Nintendo Switch (Hardware) von Nintendo
Nintendo Switch (Hardware) von Nintendo - Bildquelle: Nintendo
Schon im Vorstellungsvideo war zu sehen, dass Nintendo Switch auf Cartridges bzw. Steckmodule als physisches Speichermedium setzen wird.

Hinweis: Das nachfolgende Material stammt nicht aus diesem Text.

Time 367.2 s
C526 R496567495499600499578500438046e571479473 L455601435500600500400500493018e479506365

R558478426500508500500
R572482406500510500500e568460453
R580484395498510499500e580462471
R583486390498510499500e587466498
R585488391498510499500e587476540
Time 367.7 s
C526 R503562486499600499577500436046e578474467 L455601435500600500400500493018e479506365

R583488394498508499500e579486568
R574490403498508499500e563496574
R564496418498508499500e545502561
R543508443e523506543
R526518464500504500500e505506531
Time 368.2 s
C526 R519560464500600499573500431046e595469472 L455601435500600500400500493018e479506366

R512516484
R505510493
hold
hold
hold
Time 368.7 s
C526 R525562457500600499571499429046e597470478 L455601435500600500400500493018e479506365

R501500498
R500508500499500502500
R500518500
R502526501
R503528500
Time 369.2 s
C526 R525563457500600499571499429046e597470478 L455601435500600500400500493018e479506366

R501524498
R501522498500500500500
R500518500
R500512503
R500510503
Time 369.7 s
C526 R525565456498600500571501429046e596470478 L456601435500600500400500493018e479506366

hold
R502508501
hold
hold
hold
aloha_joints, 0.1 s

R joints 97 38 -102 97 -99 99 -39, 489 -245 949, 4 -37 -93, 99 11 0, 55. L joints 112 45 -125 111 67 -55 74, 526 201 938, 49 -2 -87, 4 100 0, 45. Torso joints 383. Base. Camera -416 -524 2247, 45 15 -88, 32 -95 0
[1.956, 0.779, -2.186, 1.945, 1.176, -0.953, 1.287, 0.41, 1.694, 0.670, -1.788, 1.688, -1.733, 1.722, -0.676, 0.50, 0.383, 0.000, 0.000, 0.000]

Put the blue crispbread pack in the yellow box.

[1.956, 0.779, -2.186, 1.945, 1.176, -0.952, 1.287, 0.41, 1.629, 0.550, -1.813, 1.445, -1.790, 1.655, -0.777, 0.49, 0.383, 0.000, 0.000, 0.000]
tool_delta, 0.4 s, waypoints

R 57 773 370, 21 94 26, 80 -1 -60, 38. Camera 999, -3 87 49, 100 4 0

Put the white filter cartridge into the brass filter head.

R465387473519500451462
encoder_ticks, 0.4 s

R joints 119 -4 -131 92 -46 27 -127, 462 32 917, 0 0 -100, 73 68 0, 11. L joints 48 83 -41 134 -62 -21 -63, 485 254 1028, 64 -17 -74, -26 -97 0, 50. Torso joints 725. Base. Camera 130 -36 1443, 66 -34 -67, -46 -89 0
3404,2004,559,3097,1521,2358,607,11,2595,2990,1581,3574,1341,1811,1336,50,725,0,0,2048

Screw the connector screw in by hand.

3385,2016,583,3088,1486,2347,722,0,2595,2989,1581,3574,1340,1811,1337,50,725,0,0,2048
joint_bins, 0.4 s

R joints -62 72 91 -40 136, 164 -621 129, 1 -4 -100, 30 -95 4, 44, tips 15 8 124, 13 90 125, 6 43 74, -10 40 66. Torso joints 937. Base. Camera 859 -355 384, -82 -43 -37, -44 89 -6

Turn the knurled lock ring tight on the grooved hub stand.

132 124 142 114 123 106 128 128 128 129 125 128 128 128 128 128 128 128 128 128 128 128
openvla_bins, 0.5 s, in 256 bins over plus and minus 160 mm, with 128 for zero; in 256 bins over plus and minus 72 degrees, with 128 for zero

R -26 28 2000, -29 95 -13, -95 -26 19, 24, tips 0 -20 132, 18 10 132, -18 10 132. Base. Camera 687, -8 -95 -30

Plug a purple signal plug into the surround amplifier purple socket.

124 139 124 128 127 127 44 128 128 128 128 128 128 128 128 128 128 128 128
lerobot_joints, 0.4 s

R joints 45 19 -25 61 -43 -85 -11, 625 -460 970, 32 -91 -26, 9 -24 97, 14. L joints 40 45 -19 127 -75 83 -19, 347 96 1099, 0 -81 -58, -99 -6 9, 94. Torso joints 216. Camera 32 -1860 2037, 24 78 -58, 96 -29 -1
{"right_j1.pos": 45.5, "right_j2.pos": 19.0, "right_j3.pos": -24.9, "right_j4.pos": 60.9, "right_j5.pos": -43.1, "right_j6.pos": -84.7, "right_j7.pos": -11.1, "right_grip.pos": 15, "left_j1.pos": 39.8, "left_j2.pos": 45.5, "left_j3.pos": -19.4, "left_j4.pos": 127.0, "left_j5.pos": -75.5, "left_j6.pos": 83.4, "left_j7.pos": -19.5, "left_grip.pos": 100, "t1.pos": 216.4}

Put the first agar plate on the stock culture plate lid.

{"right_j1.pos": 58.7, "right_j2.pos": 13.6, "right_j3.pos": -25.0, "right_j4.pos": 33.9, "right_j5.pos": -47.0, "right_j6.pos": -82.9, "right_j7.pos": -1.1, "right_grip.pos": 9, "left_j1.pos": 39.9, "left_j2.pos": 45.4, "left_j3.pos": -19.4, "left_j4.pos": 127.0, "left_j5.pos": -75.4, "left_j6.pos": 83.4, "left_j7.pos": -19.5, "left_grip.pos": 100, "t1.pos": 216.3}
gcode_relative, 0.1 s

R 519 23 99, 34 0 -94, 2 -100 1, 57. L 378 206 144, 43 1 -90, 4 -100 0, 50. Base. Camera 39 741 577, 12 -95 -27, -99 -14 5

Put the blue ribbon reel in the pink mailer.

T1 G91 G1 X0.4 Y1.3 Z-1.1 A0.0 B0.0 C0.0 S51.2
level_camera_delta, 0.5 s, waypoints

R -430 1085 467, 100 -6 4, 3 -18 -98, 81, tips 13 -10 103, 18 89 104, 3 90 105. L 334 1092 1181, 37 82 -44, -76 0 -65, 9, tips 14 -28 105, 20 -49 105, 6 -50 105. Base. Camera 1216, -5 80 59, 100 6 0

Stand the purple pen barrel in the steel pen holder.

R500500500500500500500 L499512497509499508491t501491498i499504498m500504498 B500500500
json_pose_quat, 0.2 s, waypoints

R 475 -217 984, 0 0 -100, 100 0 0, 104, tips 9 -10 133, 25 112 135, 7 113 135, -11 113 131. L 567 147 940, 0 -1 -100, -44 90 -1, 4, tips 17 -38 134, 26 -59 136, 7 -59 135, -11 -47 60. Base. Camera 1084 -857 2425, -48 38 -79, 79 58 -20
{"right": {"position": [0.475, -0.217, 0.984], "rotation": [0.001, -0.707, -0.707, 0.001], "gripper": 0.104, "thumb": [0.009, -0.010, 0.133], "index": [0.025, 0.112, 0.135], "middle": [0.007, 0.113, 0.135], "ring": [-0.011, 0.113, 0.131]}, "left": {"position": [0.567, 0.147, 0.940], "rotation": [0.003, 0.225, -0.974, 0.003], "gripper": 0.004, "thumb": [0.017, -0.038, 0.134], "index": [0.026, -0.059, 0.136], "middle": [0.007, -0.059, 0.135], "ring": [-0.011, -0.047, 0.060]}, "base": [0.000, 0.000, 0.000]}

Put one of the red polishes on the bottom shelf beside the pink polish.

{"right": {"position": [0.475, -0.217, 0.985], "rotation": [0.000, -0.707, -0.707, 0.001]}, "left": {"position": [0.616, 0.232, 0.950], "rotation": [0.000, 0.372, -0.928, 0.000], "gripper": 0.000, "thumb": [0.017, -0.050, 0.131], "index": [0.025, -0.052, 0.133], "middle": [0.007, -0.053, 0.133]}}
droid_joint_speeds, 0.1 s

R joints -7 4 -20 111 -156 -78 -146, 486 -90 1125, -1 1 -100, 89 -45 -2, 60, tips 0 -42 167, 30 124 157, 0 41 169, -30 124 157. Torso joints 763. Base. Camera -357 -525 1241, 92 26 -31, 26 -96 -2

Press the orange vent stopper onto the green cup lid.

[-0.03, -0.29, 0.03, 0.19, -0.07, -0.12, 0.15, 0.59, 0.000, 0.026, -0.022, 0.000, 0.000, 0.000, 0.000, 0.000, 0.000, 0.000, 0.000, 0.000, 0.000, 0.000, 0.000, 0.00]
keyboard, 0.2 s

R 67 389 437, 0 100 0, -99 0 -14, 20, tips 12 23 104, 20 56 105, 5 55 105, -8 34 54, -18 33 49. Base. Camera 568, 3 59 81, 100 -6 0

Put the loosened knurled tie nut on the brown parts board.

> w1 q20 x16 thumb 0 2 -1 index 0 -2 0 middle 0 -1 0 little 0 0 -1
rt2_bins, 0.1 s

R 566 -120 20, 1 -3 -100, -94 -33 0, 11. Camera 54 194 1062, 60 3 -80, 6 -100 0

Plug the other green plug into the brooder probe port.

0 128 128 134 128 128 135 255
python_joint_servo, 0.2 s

Gegenüber Polygon und Famitsu hat ein Sprecher von Nintendo nun bestätigt, dass die kommende Konsole keine physischen Medien der aktuellen Konsole (Wii U) und des Handhelds (3DS) unterstützen wird. Ob digitale Download-Versionen von Wii-U- oder 3DS-Spielen auf der neuen Konsole laufen werden (Stichwort: Abwärtskompatibilität), wollte das Unternehmen bisher nicht verraten. Ob Spiele von "Smart-Devices" (iOS und Android) unterstützt werden, wollte Nintendo ebenfalls nicht kommentieren. Des Weiteren wurde bestätigt, dass der Second-Screen-Ansatz (Gamepad-Bildschirm plus TV-Bildschirm) im Gegensatz zur Wii U nicht weiter verfolgt wird.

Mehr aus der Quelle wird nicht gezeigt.